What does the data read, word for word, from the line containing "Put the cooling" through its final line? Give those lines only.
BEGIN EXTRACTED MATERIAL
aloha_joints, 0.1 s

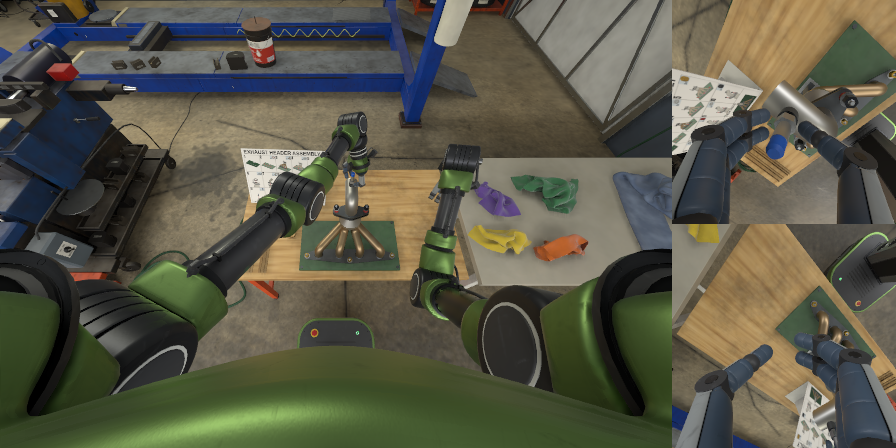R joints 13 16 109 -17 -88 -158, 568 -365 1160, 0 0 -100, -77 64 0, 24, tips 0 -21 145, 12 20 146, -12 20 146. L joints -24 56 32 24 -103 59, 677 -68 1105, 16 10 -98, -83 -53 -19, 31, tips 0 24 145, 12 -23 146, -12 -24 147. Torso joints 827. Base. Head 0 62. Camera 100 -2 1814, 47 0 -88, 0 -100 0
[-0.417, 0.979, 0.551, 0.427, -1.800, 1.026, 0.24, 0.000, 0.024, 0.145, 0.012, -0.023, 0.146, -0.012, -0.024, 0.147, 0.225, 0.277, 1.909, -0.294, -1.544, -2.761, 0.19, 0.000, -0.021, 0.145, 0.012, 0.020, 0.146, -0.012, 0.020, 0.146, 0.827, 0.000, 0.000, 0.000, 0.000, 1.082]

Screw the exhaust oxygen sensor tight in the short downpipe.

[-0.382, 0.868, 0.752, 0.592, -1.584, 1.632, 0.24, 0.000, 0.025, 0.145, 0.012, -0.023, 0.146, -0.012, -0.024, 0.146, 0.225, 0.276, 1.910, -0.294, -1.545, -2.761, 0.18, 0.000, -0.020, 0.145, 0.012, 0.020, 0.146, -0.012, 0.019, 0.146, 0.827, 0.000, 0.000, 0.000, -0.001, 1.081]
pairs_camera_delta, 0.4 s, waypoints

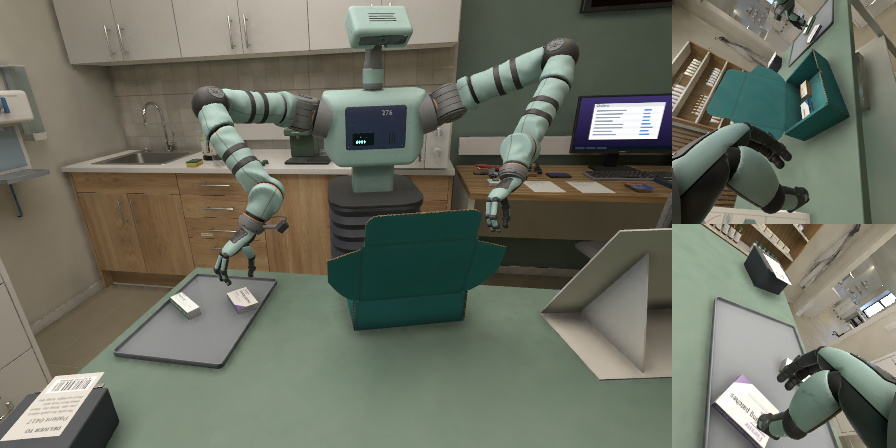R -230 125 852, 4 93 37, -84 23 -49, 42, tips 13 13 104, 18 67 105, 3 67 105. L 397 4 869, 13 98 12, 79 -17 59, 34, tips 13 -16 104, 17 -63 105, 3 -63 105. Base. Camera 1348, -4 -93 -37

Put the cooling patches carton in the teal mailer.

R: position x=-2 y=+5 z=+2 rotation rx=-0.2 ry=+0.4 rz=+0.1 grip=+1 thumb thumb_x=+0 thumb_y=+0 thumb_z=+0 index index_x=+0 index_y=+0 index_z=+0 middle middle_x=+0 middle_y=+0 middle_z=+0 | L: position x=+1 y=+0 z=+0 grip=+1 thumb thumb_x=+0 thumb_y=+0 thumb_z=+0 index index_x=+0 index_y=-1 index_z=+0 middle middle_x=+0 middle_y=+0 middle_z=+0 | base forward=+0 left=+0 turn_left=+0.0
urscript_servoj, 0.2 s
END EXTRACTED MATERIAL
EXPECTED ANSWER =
Put the cooling patches carton in the teal mailer.

R: position x=-2 y=+5 z=+2 rotation rx=-0.2 ry=+0.4 rz=+0.1 grip=+1 thumb thumb_x=+0 thumb_y=+0 thumb_z=+0 index index_x=+0 index_y=+0 index_z=+0 middle middle_x=+0 middle_y=+0 middle_z=+0 | L: position x=+1 y=+0 z=+0 grip=+1 thumb thumb_x=+0 thumb_y=+0 thumb_z=+0 index index_x=+0 index_y=-1 index_z=+0 middle middle_x=+0 middle_y=+0 middle_z=+0 | base forward=+0 left=+0 turn_left=+0.0
urscript_servoj, 0.2 s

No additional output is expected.